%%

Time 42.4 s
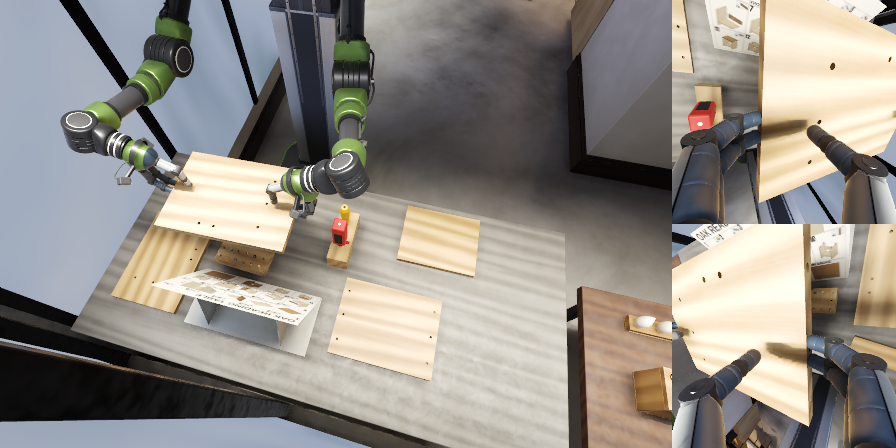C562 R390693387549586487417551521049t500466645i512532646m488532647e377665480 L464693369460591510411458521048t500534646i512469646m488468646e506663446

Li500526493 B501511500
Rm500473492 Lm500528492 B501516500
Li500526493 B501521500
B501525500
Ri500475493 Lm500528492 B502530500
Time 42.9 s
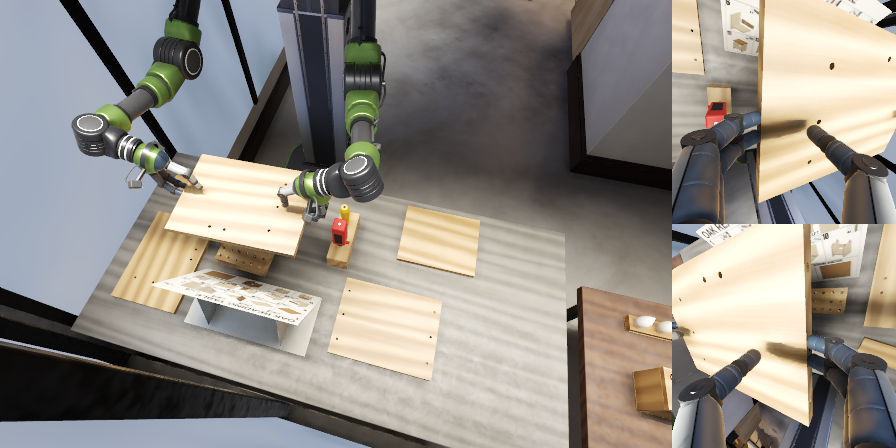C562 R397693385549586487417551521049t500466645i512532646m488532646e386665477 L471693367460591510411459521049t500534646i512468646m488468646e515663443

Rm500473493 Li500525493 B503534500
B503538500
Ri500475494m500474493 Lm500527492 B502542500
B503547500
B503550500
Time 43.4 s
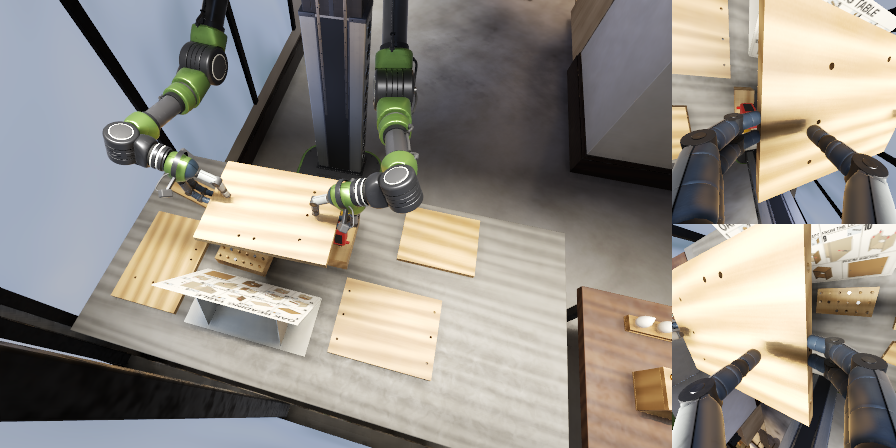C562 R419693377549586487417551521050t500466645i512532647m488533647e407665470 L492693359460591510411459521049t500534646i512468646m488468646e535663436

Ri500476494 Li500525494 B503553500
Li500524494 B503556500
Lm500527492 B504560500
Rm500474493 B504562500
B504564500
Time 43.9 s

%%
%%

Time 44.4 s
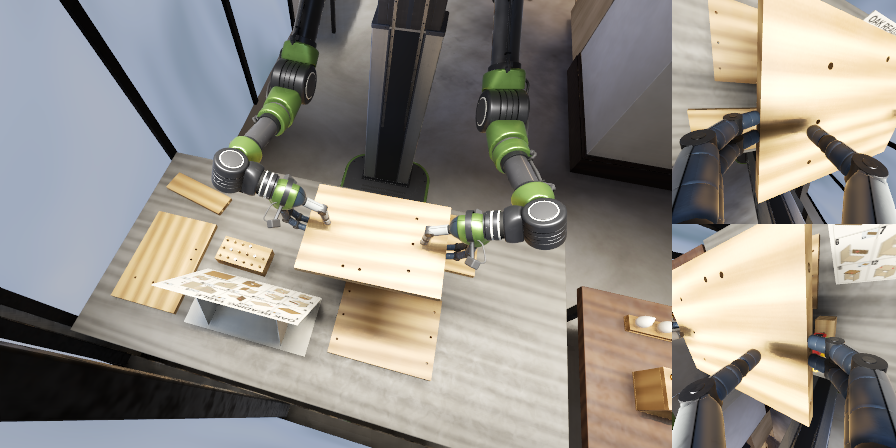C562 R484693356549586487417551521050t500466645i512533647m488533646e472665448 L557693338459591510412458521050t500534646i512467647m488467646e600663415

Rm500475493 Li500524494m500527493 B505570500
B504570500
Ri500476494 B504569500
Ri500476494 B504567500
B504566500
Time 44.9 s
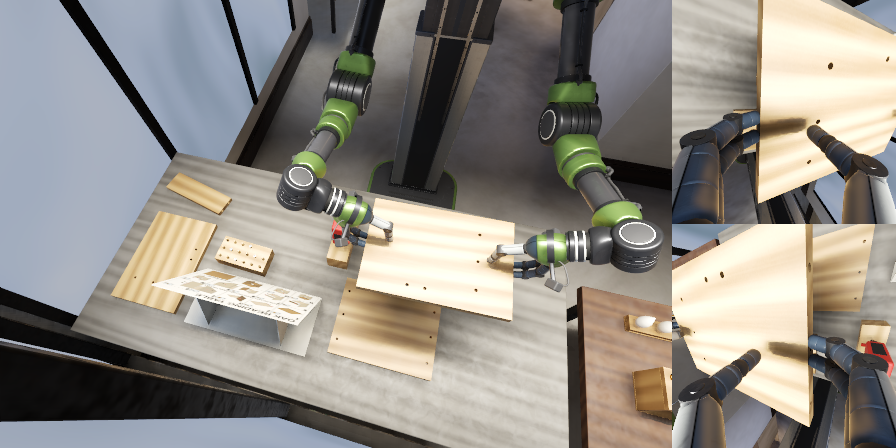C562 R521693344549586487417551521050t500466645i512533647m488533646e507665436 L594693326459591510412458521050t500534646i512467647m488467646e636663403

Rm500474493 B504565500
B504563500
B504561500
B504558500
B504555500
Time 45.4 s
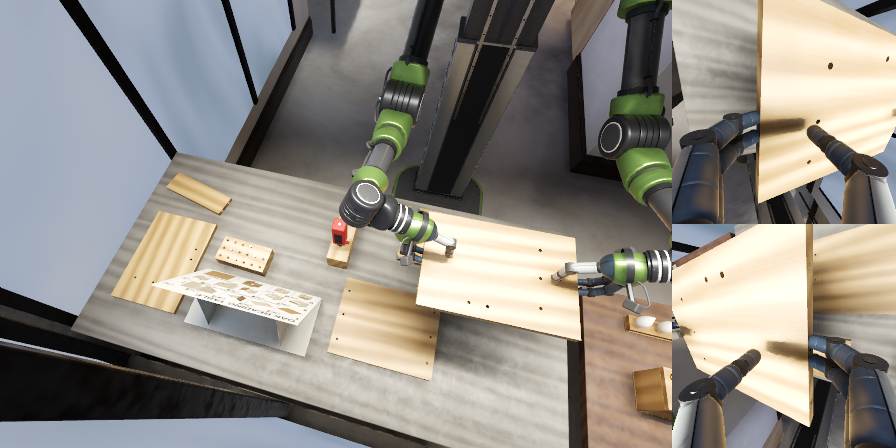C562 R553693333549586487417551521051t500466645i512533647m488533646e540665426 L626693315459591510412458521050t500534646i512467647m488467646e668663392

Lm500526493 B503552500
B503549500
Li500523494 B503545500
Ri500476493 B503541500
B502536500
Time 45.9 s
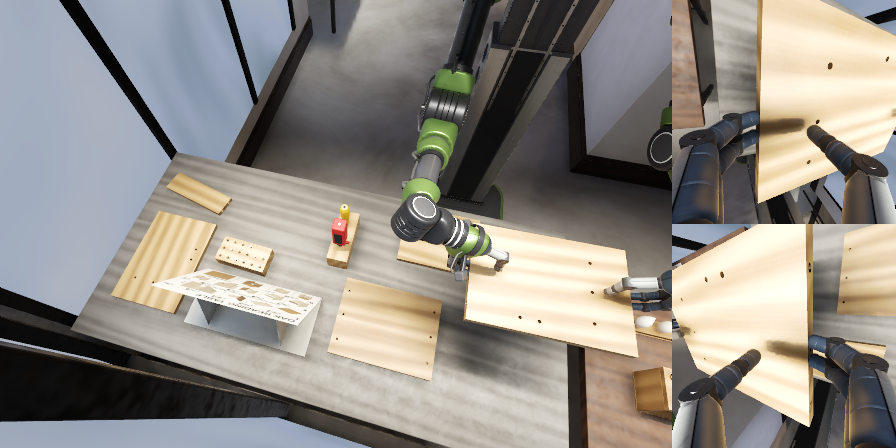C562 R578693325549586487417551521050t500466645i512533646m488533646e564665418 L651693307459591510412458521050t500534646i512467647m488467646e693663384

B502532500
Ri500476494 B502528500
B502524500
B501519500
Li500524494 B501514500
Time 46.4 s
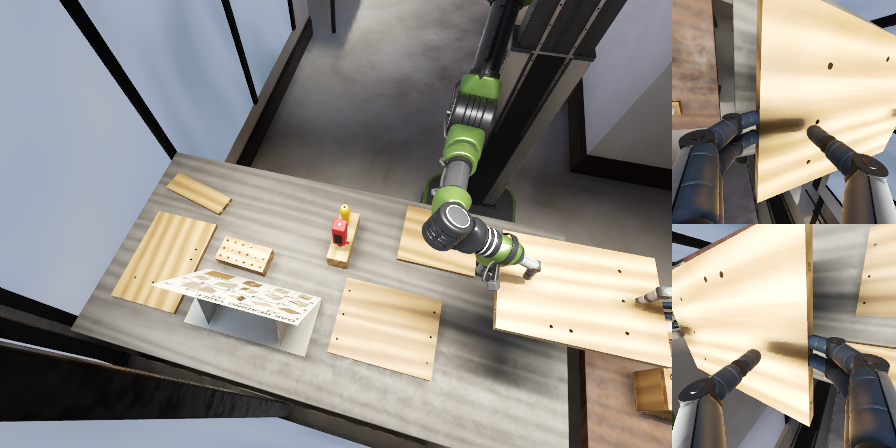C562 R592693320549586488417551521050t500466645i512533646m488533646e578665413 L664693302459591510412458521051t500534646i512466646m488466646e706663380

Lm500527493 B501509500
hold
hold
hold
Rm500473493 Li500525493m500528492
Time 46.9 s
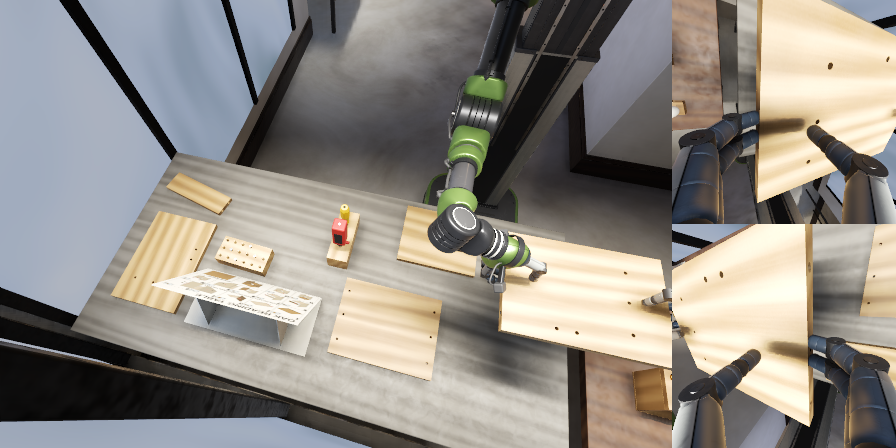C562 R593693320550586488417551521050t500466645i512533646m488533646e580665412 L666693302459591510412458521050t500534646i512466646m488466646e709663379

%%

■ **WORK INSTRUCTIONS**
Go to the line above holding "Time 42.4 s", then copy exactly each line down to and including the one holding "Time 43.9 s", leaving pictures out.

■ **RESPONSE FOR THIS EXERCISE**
Time 42.4 s
C562 R390693387549586487417551521049t500466645i512532646m488532647e377665480 L464693369460591510411458521048t500534646i512469646m488468646e506663446

Li500526493 B501511500
Rm500473492 Lm500528492 B501516500
Li500526493 B501521500
B501525500
Ri500475493 Lm500528492 B502530500
Time 42.9 s
C562 R397693385549586487417551521049t500466645i512532646m488532646e386665477 L471693367460591510411459521049t500534646i512468646m488468646e515663443

Rm500473493 Li500525493 B503534500
B503538500
Ri500475494m500474493 Lm500527492 B502542500
B503547500
B503550500
Time 43.4 s
C562 R419693377549586487417551521050t500466645i512532647m488533647e407665470 L492693359460591510411459521049t500534646i512468646m488468646e535663436

Ri500476494 Li500525494 B503553500
Li500524494 B503556500
Lm500527492 B504560500
Rm500474493 B504562500
B504564500
Time 43.9 s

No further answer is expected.